参考
场景
transformation类算子:map、flatMap、reduceByKey、join与cogroup实战
实验
scala版
package main.scala
import org.apache.spark.SparkConf
import org.apache.spark.SparkContext
import org.apache.spark.sql.SQLContext
import org.apache.spark.util.collection.CompactBuffer
/**
* 常用transformation算子实战
* map、filter
*/
object Trasformation {
def main(args: Array[String]): Unit = {
val sc = sparkContext("just for fun")
mapTransformation(sc)
filterTransformation(sc)
flatMapTransformation(sc)
groupByKeyTransformation(sc)
reduceByKeyTransformation(sc)
joinTransformation(sc)
leftJoinTransformation(sc)
rightJoinTransformation(sc)
cogroupTransformation(sc)
sc.stop()
}
def sparkContext(name:String*):SparkContext = {
val conf = new SparkConf().setMaster("local[*]").setAppName("Trasformation Ops")
new SparkContext(conf)
}
/*
* def map[U](f: Int => U)(implicit evidence$243: ClassTag[U]): RDD[U]
*/
def mapTransformation(sc:SparkContext){
val nums = sc.parallelize(1 to 10)
nums.map(elem => elem*2).collect().foreach(println)
}
/*
* def filter(f: T => Boolean): RDD[T]
*/
def filterTransformation(sc:SparkContext){
val nums = sc.parallelize(1 to 10)
nums.filter { elem => elem%2==0 }.collect().foreach { println }
}
/*
* def flatMap[U](f: String => TraversableOnce[U])(implicit evidence$204: ClassTag[U]): RDD[U]
*/
def flatMapTransformation(sc:SparkContext){
val bigData = Array("Scala Spark","Java Hadoop")

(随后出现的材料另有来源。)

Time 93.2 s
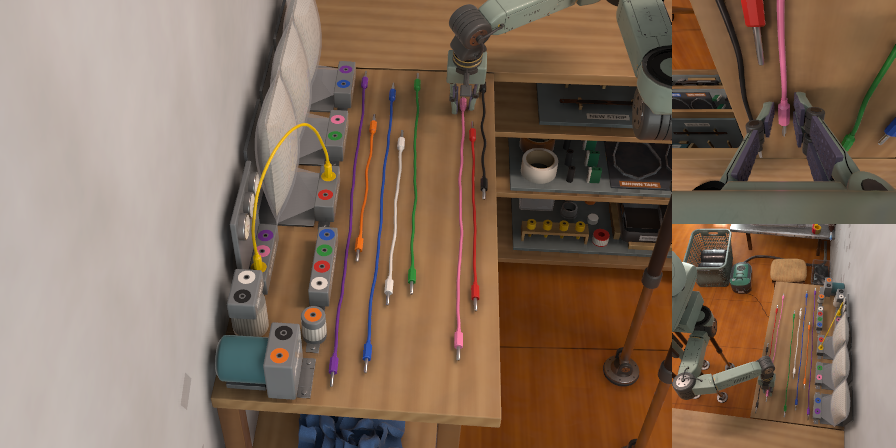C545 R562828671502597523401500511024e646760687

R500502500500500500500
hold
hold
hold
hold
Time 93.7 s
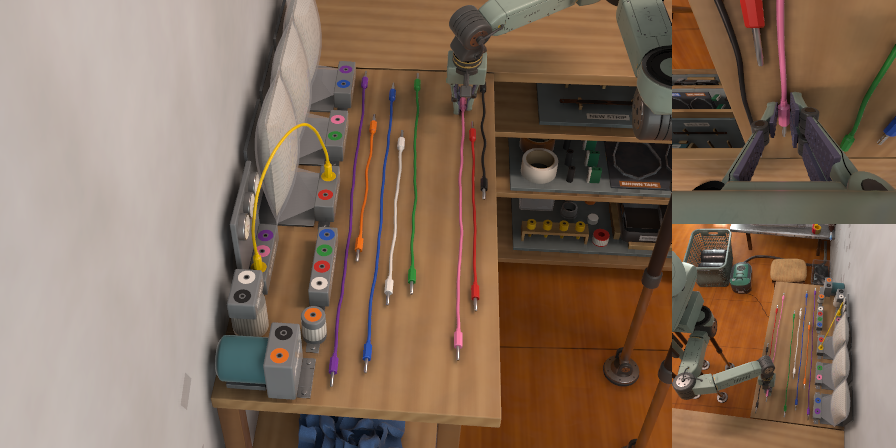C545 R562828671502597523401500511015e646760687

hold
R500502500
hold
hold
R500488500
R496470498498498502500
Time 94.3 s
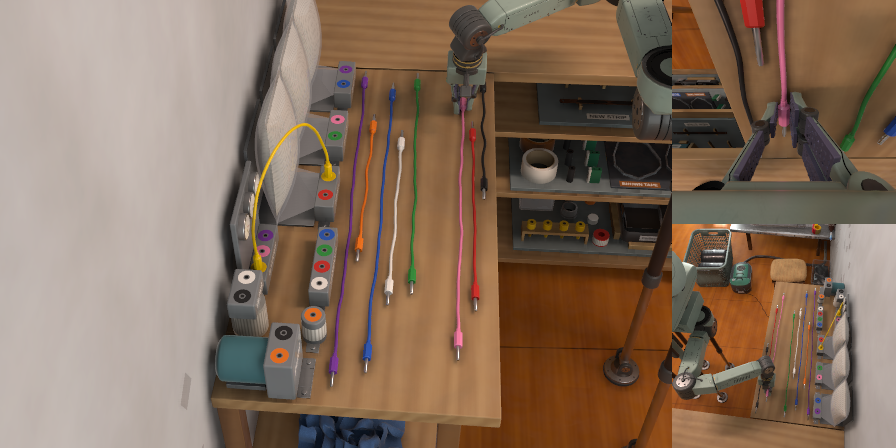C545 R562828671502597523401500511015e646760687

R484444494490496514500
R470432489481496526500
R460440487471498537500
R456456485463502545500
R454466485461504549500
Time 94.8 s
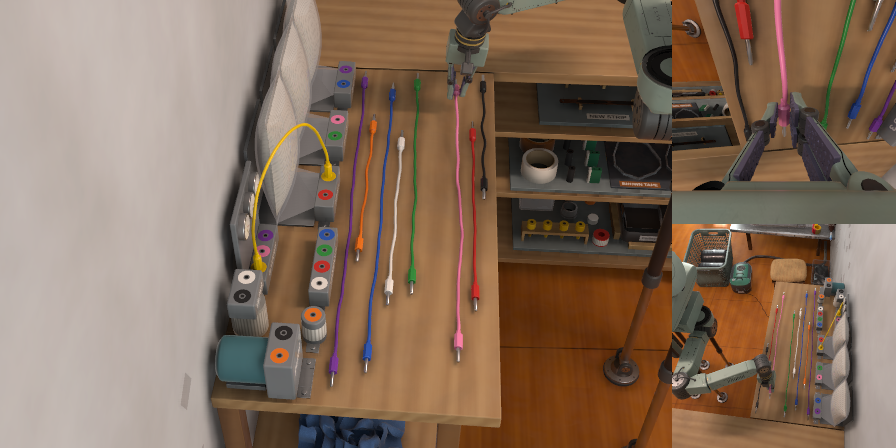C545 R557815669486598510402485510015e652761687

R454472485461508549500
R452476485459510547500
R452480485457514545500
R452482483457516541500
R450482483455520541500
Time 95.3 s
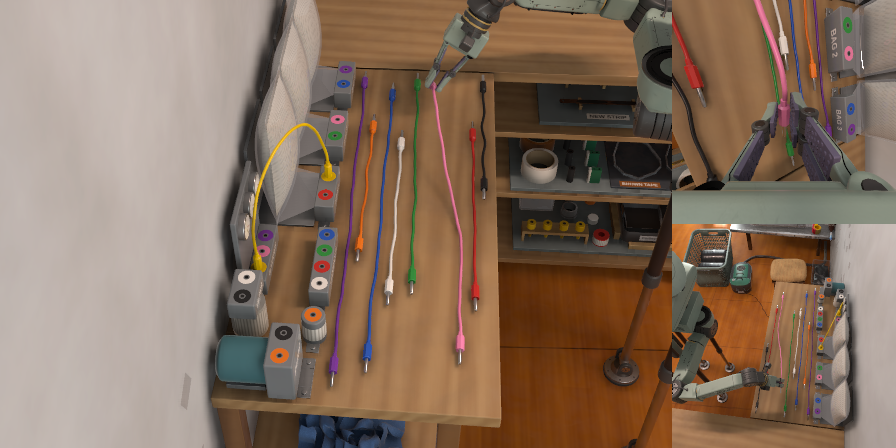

val strRDD = sc.parallelize(bigData)
strRDD.flatMap { line => line.split(" ") }.collect().foreach { println }
}
/*
* def groupByKey(): RDD[(Int, Iterable[String])]
*/
def groupByKeyTransformation(sc:SparkContext){
val scores = Array(Tuple2(100,"Spark"),Tuple2(90,"flink"),Tuple2(60,"hadoop"),Tuple2(90,"docker"))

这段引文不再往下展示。